LIVING BETTER
In a recent Medicheck survey of 900 women, 93 percent of respondents reported feeling dismissed when seeking medical care.
This sense of invalidation can be compounded in rural communities, where wait times are often long and specialists are few.
According to experts, when women describe their pain, they’re often met with cliché remarks like, “it’s just stress,” “lose weight,” or “it’s just PMS.”
These dismissive responses from medical professionals are dangerous, and they gesture to larger systemic issues of women being disbelieved and disrespected in medical and professional environments.
I know this experience firsthand.
For years, my concerns were dismissed, and I was told my pain was imaged – or that it was “just hormones.”
When I was finally diagnosed with endometriosis, my world changed.
I’ll never forget the moment I felt like my pain was being taken seriously. And that diagnosis meant everything to me.

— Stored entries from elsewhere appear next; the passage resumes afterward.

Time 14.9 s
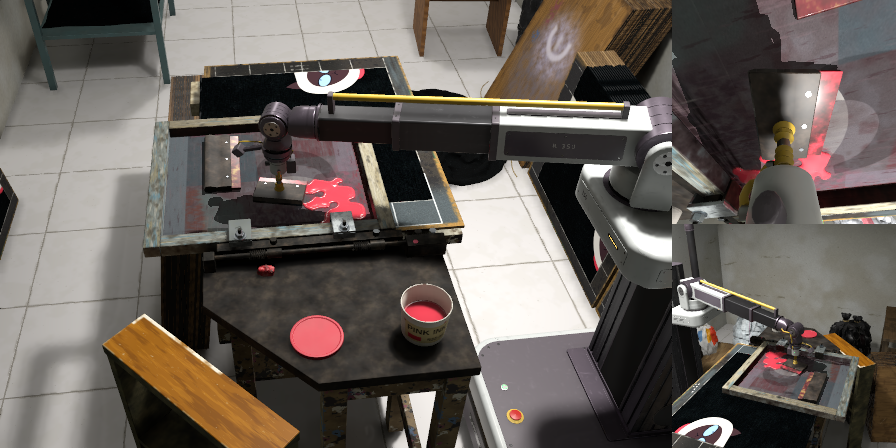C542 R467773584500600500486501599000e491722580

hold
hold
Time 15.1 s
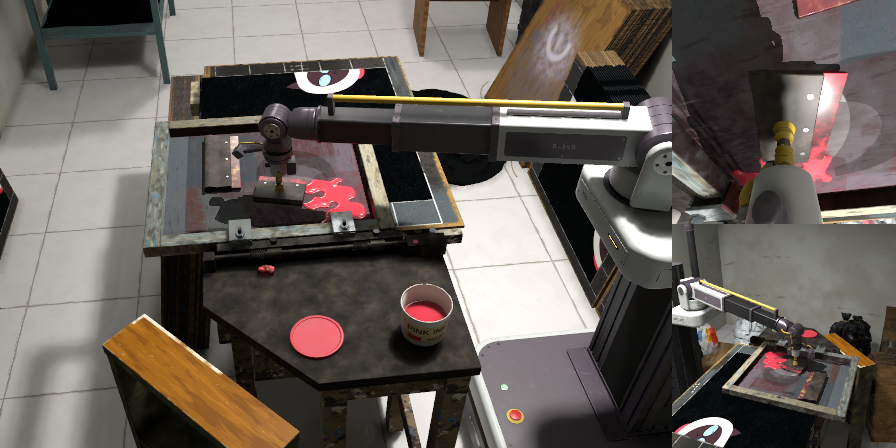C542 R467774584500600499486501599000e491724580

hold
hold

It meant relief from holding my breath, waiting for answers. It meant validation – knowing that it wasn’t all in my head, as had been suggested. And it meant reckoning. It meant accepting that I could have had treatment much earlier if I had been listened to.
I wasn’t alone.
On average, endometriosis takes 6.5 years to diagnose, according to the American Medical Association. During that time, women endure fertility struggles, hormonal upset, emotional fatigue, and sometimes debilitating chronic pain.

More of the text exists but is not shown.